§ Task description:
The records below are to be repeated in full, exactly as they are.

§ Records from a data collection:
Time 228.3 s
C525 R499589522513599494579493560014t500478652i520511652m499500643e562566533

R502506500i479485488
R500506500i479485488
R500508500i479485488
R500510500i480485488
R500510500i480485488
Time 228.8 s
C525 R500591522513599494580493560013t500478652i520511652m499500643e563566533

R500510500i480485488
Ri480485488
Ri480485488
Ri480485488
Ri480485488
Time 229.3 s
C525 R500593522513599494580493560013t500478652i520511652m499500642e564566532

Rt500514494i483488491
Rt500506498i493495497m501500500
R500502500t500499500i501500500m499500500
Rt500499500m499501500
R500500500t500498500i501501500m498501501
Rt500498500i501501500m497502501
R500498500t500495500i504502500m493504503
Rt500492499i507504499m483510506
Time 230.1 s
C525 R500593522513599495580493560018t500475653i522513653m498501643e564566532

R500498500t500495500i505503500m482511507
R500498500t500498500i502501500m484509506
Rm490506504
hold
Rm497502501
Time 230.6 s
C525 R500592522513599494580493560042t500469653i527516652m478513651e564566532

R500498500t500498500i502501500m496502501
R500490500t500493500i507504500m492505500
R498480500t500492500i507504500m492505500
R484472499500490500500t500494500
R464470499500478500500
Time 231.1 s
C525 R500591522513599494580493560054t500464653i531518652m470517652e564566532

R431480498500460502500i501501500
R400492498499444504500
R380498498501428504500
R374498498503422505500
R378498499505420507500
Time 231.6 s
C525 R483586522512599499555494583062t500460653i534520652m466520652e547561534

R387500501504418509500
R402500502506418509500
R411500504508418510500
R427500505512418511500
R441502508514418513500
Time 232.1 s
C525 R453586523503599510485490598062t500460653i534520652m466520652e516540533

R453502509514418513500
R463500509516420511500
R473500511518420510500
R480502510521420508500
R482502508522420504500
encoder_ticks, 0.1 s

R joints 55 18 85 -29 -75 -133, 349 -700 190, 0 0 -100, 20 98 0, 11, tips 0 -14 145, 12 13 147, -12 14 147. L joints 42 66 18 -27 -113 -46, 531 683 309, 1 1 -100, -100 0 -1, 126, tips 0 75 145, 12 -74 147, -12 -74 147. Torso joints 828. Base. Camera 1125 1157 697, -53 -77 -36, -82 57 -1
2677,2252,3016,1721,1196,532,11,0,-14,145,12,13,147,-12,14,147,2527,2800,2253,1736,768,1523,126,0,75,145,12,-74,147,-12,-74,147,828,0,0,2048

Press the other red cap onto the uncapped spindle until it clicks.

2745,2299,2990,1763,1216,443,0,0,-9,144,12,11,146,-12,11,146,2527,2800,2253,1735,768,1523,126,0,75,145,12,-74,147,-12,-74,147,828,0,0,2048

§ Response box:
Time 228.3 s
C525 R499589522513599494579493560014t500478652i520511652m499500643e562566533

R502506500i479485488
R500506500i479485488
R500508500i479485488
R500510500i480485488
R500510500i480485488
Time 228.8 s
C525 R500591522513599494580493560013t500478652i520511652m499500643e563566533

R500510500i480485488
Ri480485488
Ri480485488
Ri480485488
Ri480485488
Time 229.3 s
C525 R500593522513599494580493560013t500478652i520511652m499500642e564566532

Rt500514494i483488491
Rt500506498i493495497m501500500
R500502500t500499500i501500500m499500500
Rt500499500m499501500
R500500500t500498500i501501500m498501501
Rt500498500i501501500m497502501
R500498500t500495500i504502500m493504503
Rt500492499i507504499m483510506
Time 230.1 s
C525 R500593522513599495580493560018t500475653i522513653m498501643e564566532

R500498500t500495500i505503500m482511507
R500498500t500498500i502501500m484509506
Rm490506504
hold
Rm497502501
Time 230.6 s
C525 R500592522513599494580493560042t500469653i527516652m478513651e564566532

R500498500t500498500i502501500m496502501
R500490500t500493500i507504500m492505500
R498480500t500492500i507504500m492505500
R484472499500490500500t500494500
R464470499500478500500
Time 231.1 s
C525 R500591522513599494580493560054t500464653i531518652m470517652e564566532

R431480498500460502500i501501500
R400492498499444504500
R380498498501428504500
R374498498503422505500
R378498499505420507500
Time 231.6 s
C525 R483586522512599499555494583062t500460653i534520652m466520652e547561534

R387500501504418509500
R402500502506418509500
R411500504508418510500
R427500505512418511500
R441502508514418513500
Time 232.1 s
C525 R453586523503599510485490598062t500460653i534520652m466520652e516540533

R453502509514418513500
R463500509516420511500
R473500511518420510500
R480502510521420508500
R482502508522420504500
encoder_ticks, 0.1 s

R joints 55 18 85 -29 -75 -133, 349 -700 190, 0 0 -100, 20 98 0, 11, tips 0 -14 145, 12 13 147, -12 14 147. L joints 42 66 18 -27 -113 -46, 531 683 309, 1 1 -100, -100 0 -1, 126, tips 0 75 145, 12 -74 147, -12 -74 147. Torso joints 828. Base. Camera 1125 1157 697, -53 -77 -36, -82 57 -1
2677,2252,3016,1721,1196,532,11,0,-14,145,12,13,147,-12,14,147,2527,2800,2253,1736,768,1523,126,0,75,145,12,-74,147,-12,-74,147,828,0,0,2048

Press the other red cap onto the uncapped spindle until it clicks.

2745,2299,2990,1763,1216,443,0,0,-9,144,12,11,146,-12,11,146,2527,2800,2253,1735,768,1523,126,0,75,145,12,-74,147,-12,-74,147,828,0,0,2048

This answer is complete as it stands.